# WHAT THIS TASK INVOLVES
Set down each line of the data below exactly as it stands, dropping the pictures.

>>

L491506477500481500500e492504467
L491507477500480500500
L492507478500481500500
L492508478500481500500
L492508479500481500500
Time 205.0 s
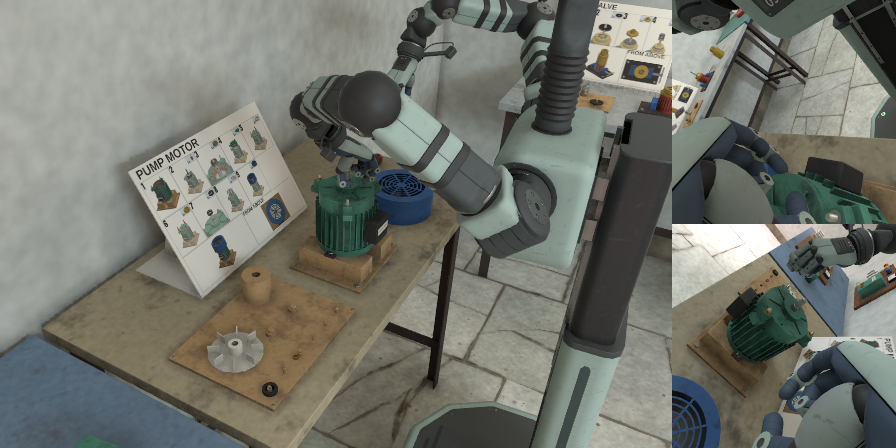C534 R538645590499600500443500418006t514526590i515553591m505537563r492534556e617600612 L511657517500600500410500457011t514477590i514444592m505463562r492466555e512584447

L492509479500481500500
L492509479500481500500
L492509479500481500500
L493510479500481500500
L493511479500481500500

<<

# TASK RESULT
L491506477500481500500e492504467
L491507477500480500500
L492507478500481500500
L492508478500481500500
L492508479500481500500
Time 205.0 s
C534 R538645590499600500443500418006t514526590i515553591m505537563r492534556e617600612 L511657517500600500410500457011t514477590i514444592m505463562r492466555e512584447

L492509479500481500500
L492509479500481500500
L492509479500481500500
L493510479500481500500
L493511479500481500500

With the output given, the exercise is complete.